Для въезда в Санкт-Петербург евреям требовалось специальное разрешение, официально им было запрещено там проживать, хотя с середины XIX века их становилось в столице все больше и больше. В 1869 году в городе было почти 6000 евреев, а в 1900-м – более 20 000; тогда они составляли уже 1,6 % от всего населения города. Впрочем, на еврейских купцов первой гильдии запрет на проживание в Санкт-Петербурге не распространялся, и, следовательно, столица была открыта для Шмерки Меклера и его сына. Шмерка добыл удостоверение, где говорилось, что Шагал помогал ему в делах, и это позволило Шагалу въехать в город. Отец Шагала выдал ему двадцать семь рублей – эквивалент месячной платы за дешевую комнату – и предупредил, что больше денег не будет.
Пэн послал в Санкт-Петербург фотографу Иоффе рекомендацию, чтобы тот взял Шагала работать ретушером.
В последнюю неделю 1906 года, перед тем как покинуть город, Меклер и Шагал вместе сфотографировались – друзья-соперники, исполненные ожиданий, на границе взрослой жизни в новом городе. У Меклера, отпрыска изнеженной семьи, изящные черты лица, но при этом тревожный, эгоцентричный взгляд бегающих узких глаз. Белла, которая знала его до того, как встретилась с Шагалом, вспоминала, что «у него было поразительное, привлекательное, скорее девичье лицо. Но он был как горький шоколад и как его собственная живопись, слегка неприятным». Шагал выглядит более взволнованным предстоящей дорогой. Однако в нем видны внутренняя уверенность и решительность, что оттеняет слабость Меклера. Сильный подбородок, четкий рисунок лба, яркие, настойчивые глаза и независимое выражение лица Шагала наводят на мысль о сокрытых в нем решимости и большой энергии. «Я выбрал живопись, для меня это было так же совершенно необходимо, как еда», – сказал Шагал в конце жизни. На фотографии двух авантюристов, сделанной в 1906 году, один вызывает мысли об иссякающей энергии привилегированного класса, другой – о непреклонной силе класса нового. В этой фотографии ощущается предчувствие революционной судьбы России. Наступление современного искусства было частью этого будущего. И Шагал в свои девятнадцать лет готов был сыграть свою роль в созидании форм этого искусства.
Глава третья
Запретный город. Санкт-Петербург 1907—1908
После десяти часов путешествия в тесном вагоне третьего класса два первооткрывателя из Витебска доехали до Санкт-Петербурга и присоединились к толпе пассажиров, высыпавших на платформу Витебского вокзала. Витебский, самый старый железнодорожный вокзал города, был построен для поездок императорской семьи в их загородный дворец в Царском Селе.
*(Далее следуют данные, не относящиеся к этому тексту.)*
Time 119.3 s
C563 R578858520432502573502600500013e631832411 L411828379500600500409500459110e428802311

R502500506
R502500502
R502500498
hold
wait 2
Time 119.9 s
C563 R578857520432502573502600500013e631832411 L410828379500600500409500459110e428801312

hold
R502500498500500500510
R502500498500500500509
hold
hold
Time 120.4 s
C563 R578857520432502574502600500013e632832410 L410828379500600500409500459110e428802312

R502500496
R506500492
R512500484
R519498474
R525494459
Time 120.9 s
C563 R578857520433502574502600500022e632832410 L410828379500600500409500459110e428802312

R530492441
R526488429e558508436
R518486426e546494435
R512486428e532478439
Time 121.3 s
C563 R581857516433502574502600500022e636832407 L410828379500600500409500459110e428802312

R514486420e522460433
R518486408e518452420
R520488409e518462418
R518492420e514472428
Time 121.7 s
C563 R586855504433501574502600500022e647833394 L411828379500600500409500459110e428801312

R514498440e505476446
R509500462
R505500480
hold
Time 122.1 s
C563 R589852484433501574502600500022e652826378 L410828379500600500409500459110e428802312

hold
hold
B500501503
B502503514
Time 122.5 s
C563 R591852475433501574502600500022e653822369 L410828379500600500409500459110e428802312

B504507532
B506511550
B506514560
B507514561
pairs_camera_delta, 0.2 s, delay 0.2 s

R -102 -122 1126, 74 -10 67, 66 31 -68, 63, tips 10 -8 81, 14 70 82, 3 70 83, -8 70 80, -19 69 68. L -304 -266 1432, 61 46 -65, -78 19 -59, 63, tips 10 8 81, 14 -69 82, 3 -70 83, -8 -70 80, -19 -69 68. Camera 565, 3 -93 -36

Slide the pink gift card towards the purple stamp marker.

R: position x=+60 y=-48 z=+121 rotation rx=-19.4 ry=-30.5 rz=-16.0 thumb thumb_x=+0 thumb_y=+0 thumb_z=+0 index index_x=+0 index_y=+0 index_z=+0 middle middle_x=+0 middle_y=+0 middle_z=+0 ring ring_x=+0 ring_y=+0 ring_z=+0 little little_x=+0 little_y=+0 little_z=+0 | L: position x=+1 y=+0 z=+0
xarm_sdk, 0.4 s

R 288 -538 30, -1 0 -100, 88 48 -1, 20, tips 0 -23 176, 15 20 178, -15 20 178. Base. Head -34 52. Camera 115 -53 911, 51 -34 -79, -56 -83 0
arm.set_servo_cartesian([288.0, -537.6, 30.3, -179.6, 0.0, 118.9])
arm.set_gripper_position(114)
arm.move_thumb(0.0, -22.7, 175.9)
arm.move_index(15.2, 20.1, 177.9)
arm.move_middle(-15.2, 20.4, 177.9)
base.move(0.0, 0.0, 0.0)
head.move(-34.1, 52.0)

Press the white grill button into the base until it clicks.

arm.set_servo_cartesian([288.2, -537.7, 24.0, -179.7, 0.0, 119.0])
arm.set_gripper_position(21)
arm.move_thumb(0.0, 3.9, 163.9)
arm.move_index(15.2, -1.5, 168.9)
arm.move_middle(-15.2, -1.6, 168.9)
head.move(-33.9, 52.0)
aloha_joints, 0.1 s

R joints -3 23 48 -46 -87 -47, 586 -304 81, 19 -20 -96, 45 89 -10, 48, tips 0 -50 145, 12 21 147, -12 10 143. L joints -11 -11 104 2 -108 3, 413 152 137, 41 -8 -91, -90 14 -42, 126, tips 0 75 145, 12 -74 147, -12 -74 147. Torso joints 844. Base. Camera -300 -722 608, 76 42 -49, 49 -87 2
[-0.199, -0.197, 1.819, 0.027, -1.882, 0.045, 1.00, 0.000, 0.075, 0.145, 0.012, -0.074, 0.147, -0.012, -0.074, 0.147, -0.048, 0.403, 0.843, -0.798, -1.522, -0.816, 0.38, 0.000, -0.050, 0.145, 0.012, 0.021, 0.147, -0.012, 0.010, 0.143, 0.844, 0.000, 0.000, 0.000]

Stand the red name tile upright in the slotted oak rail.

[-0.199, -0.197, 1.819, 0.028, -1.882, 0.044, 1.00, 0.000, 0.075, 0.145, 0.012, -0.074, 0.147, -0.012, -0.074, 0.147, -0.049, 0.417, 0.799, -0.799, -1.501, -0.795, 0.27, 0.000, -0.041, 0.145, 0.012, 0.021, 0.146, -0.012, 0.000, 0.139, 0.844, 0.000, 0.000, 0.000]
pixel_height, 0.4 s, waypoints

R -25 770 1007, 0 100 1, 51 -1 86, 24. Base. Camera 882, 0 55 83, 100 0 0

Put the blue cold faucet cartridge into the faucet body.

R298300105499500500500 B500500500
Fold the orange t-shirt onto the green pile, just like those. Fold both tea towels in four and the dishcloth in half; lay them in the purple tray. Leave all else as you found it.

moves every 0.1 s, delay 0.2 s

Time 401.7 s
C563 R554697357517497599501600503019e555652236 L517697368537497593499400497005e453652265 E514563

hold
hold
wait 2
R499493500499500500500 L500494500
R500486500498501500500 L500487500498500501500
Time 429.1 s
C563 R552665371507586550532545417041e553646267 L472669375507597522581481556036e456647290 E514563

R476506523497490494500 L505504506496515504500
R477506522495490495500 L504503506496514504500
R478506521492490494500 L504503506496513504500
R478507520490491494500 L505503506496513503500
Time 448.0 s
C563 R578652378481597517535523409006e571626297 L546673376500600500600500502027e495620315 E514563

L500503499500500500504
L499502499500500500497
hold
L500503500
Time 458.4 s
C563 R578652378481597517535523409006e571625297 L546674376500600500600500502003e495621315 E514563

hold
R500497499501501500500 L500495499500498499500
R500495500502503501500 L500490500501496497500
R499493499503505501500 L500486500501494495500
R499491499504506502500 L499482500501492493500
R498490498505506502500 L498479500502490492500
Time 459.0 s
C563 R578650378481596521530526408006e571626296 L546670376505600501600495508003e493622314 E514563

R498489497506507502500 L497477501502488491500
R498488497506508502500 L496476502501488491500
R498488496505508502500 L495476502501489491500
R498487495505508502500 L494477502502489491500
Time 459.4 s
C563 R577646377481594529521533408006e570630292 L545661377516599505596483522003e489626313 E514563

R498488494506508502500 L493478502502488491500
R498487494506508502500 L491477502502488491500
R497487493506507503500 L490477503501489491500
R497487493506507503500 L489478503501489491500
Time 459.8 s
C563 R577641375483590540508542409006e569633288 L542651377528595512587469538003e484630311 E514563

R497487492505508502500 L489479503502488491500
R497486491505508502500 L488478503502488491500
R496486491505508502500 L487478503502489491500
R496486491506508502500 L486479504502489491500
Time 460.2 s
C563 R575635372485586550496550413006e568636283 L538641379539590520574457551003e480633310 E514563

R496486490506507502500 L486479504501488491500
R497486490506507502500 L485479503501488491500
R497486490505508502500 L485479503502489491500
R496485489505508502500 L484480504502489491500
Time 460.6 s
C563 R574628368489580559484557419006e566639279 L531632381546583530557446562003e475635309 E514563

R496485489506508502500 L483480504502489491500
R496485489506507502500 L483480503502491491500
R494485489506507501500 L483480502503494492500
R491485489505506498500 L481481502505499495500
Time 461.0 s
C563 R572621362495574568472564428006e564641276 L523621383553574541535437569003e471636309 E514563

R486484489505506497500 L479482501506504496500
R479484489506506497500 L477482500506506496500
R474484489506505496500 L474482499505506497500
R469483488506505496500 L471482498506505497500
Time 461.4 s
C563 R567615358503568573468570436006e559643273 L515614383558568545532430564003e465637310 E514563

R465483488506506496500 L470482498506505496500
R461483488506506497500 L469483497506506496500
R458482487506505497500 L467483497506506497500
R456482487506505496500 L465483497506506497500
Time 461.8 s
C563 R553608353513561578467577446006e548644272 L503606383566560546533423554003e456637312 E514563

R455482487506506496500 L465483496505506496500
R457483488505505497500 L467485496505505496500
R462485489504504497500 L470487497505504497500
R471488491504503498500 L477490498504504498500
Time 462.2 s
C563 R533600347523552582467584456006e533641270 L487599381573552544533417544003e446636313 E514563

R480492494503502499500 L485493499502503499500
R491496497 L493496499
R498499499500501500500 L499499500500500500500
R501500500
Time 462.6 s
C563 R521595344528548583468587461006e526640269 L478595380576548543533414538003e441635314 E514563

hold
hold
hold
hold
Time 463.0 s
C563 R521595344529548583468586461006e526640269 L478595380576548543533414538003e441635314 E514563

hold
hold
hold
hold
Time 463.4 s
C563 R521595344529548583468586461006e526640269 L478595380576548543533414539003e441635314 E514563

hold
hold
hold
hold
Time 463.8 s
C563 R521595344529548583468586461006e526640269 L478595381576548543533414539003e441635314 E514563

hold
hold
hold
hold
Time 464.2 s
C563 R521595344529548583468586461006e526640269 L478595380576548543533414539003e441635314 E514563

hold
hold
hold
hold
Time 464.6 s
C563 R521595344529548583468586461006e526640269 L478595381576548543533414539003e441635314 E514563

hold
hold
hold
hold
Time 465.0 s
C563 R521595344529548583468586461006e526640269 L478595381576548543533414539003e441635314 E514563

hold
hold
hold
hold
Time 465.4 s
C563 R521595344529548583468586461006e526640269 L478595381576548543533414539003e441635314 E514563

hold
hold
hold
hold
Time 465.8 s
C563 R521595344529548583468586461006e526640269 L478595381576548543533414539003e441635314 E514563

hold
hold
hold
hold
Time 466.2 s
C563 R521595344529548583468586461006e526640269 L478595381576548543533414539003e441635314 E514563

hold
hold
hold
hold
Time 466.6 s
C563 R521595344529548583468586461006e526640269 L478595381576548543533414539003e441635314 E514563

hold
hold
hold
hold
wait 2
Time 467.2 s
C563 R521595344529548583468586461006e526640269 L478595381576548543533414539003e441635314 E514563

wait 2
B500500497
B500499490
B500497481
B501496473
Недавно, в 1904 году, его обновили, и ныне он представлял собою образец стиля модерн – российский эквивалент
К станции примыкали широкий Загородный проспект и Семеновский плац. Чтобы добраться до центра Санкт-Петербурга, Шагал и Меклер должны были пройти через самую некрасивую часть столицы. Двигаясь на север, они скоро вышли на Сенную площадь, прежде бывшую скотным рынком. «…Духота, толкотня, всюду известка, леса, кирпич, пыль и та особенная летняя вонь, столь известная каждому петербуржцу, не имеющему возможности нанять дачу <…>. Нестерпимая же вонь из распивочных <…> и пьяные, поминутно попадавшиеся, несмотря на буднее время, довершили отвратительный и грустный колорит картины…» – писал Достоевский в «Преступлении и наказании». К 1900-м годам Сенная площадь была переполнена робкими, полными надежд новичками, такими как Шагал. В это десятилетие три четверти из двухмиллионного населения Санкт-Петербурга говорили о себе как о недавно приехавших в город из деревни, «оторванных от пашни и ввергнутых прямо в фабричное горнило», – по замечанию Троцкого. И вот авантюрист Шагал становится таким же анонимным иммигрантом, одним из многих, ищущих работу и жилье.
«Комнат, углов сдавалось великое множество. Объявлений было как сырости», – вспоминал он. В типичной санкт-петербургской квартире жили в среднем по шестеро в комнате. По официальным исследованиям 1904 года, квартиры эти были с погребами, коридорами, кухнями. Алчные владельцы делили их множеством перегородок ради получения дохода от новых постояльцев. Шагал явился к другу Пэна фотографу Иоффе, который взял его на работу в ателье, в компенсацию за нудную работу по ретушированию морщин и сорочьих лапок оплачивал питание и предоставил жилье, которое пришлось делить с молодым скульптором.